On 29-Jun-16 8:08 AM, Jonathan Patterson wrote:
>
> Great, thank you.
> We're just using TCP over gigabit ethernet for the network.
> Slurm is 15.08.6, but it's not doing the checkpointing. I'm doing that 
> manually. As fas as slurm is concerned, there is no checkpointing.
> I'm not starting MPI jobs with dmtcp_launch - I'm not aiming to checkpoint 
> the MPI jobs, it's the 1-core, low-memory simple jobs that I want to 
> checkpoint, so these can be moved around to make way for the more complex 
> jobs. So I'm thinking we can leave MPI out of this.
> Most jobs are running with no problems, it's just the dmtcp ones that 
> *occasionally* have a problem.
> Some of the failing jobs (specific ones) complain about libdl.so (see below), 
> but not all of them, if that helps. Maybe we should deal with that issue 
> first?
> The other failing jobs fail simply with the message I posted before.
>
> [43000] WARNING at dlwrappers.cpp:75 in dlopen; REASON='JWARNING(ret) failed'
>      filename = libirml.so.1
>      flag = 1
> Message: dlopen failed.  You may also see a message 'ERROR: ld.so:'
> from libdl.so.  If this happens only under DMTCP, then consider setting
> the environment variable DMTCP_DL_PLUGIN to "0" before 'dmtcp_launch'.

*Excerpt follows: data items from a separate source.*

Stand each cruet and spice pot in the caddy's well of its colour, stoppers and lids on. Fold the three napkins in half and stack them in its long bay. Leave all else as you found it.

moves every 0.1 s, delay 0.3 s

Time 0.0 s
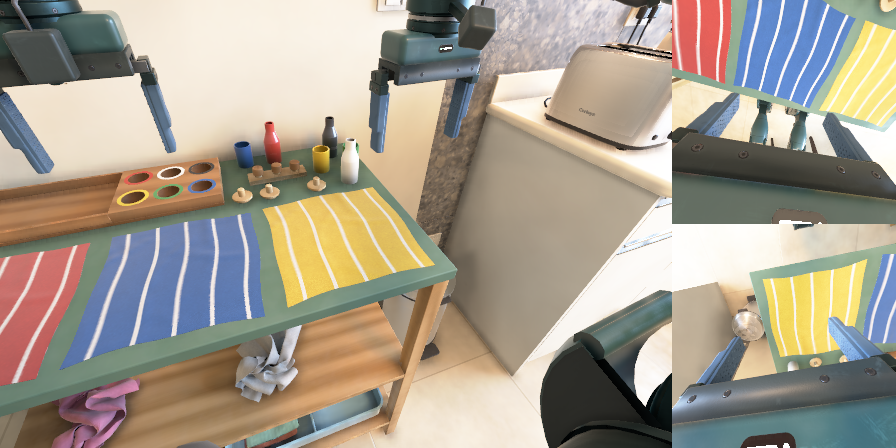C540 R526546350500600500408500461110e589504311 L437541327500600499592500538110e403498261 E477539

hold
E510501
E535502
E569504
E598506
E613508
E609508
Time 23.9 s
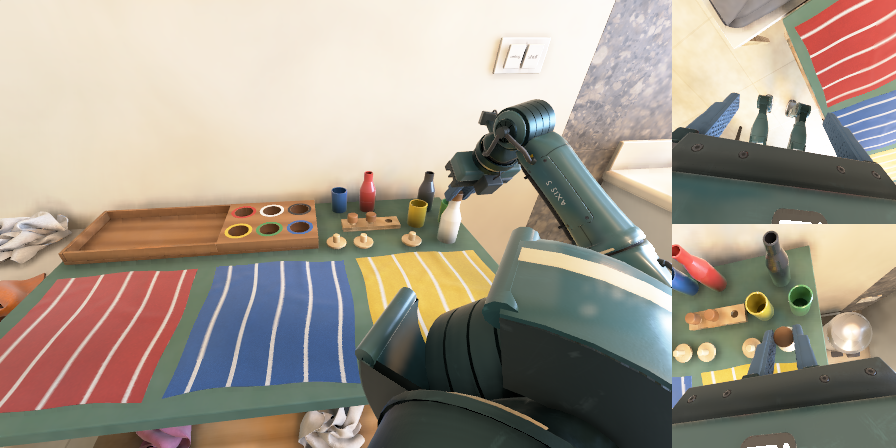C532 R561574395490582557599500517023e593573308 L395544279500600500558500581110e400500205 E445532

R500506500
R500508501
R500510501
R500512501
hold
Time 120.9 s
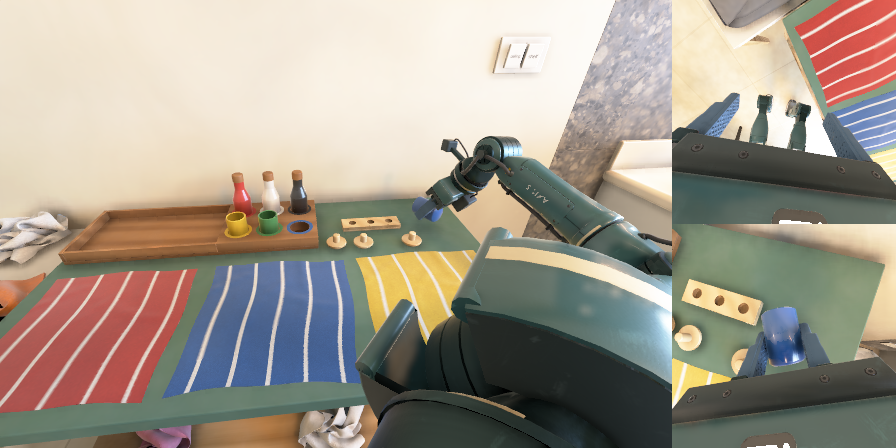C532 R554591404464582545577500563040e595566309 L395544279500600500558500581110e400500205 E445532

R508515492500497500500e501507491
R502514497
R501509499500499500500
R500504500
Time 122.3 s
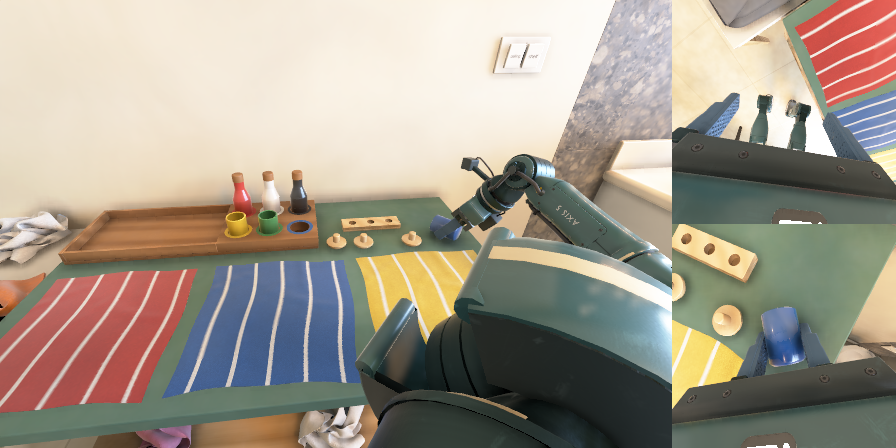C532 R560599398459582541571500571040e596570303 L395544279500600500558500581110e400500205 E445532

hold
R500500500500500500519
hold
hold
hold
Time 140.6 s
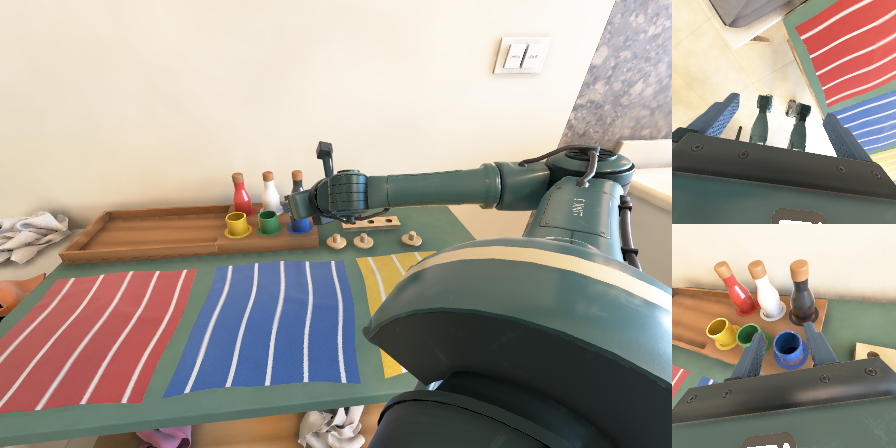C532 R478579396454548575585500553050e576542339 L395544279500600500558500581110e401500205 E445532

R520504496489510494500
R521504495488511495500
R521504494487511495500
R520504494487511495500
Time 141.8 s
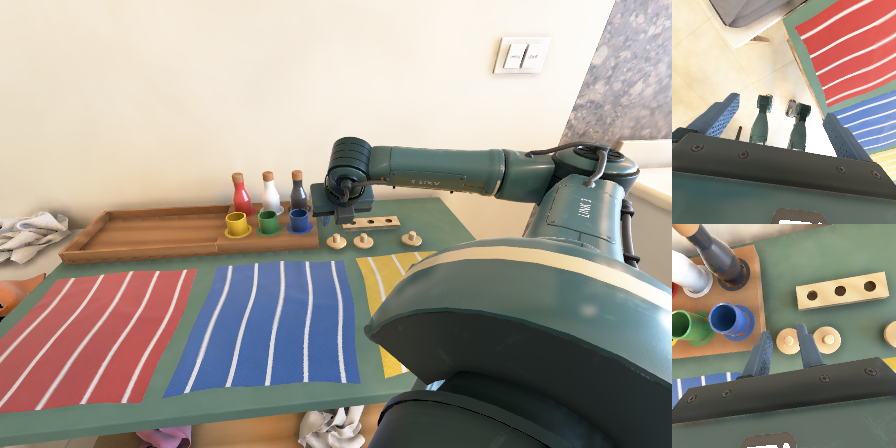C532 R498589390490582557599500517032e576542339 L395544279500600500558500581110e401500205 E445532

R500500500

> If the problem persists, please write to the DMTCP developers.
>
> [43000] NOTE at processinfo.cpp:199 in growStack; REASON='bottom-most page of 
> stack (page with highest address) was
>   invisible in /proc/self/maps. It is made visible again now.'
> [43000] WARNING at dlwrappers.cpp:75 in dlopen; REASON='JWARNING(ret) failed'
>      filename = libcilkrts.so
>      flag = 1
> Message: dlopen failed.  You may also see a message 'ERROR: ld.so:'
> from libdl.so.  If this happens only under DMTCP, then consider setting
> the environment variable DMTCP_DL_PLUGIN to "0" before 'dmtcp_launch'.

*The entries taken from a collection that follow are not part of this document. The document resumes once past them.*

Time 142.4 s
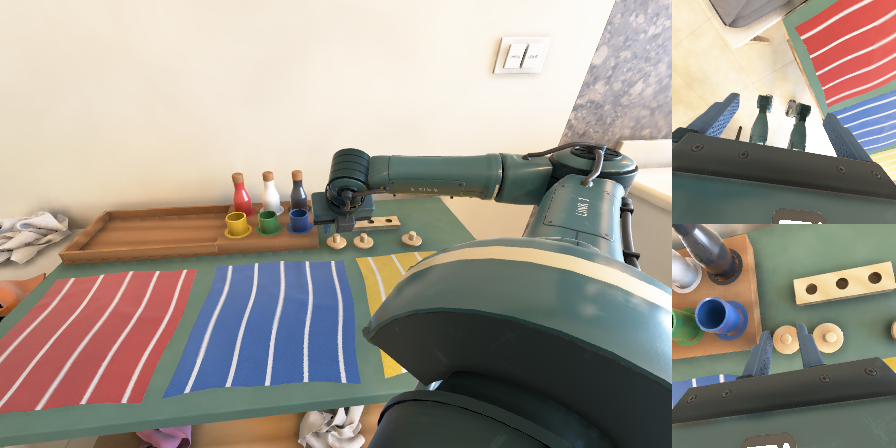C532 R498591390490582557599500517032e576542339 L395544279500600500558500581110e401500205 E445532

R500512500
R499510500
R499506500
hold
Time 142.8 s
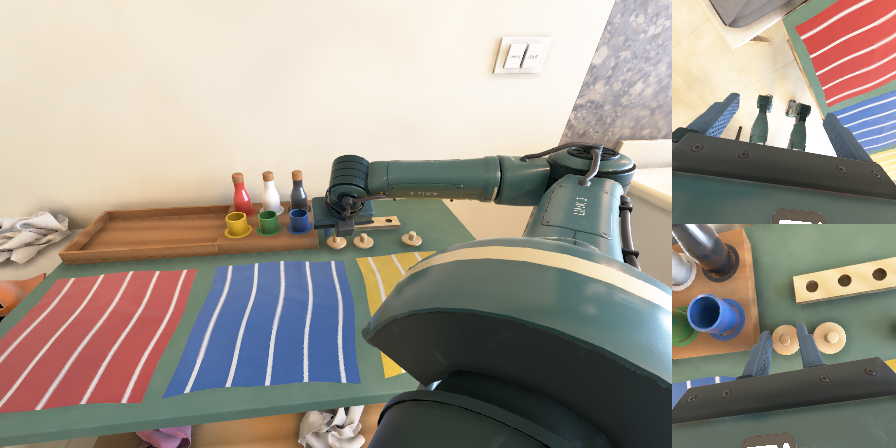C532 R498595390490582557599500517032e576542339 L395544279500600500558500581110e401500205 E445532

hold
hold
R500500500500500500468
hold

> If the problem persists, please write to the DMTCP developers.
>
> [43000] ERROR at dmtcpmessagetypes.cpp:65 in assertValid; 
> REASON='JASSERT(strcmp ( DMTCP_MAGIC_STRING,_magicBits ) == 0) failed'
>      _magicBits =
> Message: read invalid message, _magicBits mismatch.  Did DMTCP coordinator 
> die uncleanly?
>
>
>
> On 28/06/16 22:59, Jiajun Cao wrote:
>> Hi Jonathan,
>>
>> Thanks for writing to us. We're definitely glad to help you with the
>> problem. Can you provide us the following info:
>>
>> What's the interconnect of the cluster, InfiniBand, TCP?
>>
>> What versions of Slurm and MPI do you use?
>>
>> Aside from the failure jobs, are the remaining jobs successful? Can they
>> checkpoint/restart successfully?
>>
>> The log you sent is very general: it tells only that the client cannot
>> connect to the coordinator somehow. There can be various reasons for
>> that. We'll need to dig further.
>>
>> Best,
>> Jiajun
>>
>> On Tue, Jun 28, 2016 at 11:45 AM, Jonathan Patterson <j...@astro.ox.ac.uk
>> <mailto:j...@astro.ox.ac.uk>> wrote:
>>
>>
>>              Hello!
>>              I'm running v. 2.4.4 on CentOS 6.8, kernel
>>     2.6.32-431.20.3.el6.x86_64
>>              This is a cluster, with ~ 100 compute nodes, running slurm.
>>              Jobs are started with dmtcp_launch --rm. The idea is that
>>     jobs can be checkpointed as needed, to move them around between
>>     machines to fit jobs together to make room for high memory/specific
>>     MPI geometry jobs. This has worked well, but...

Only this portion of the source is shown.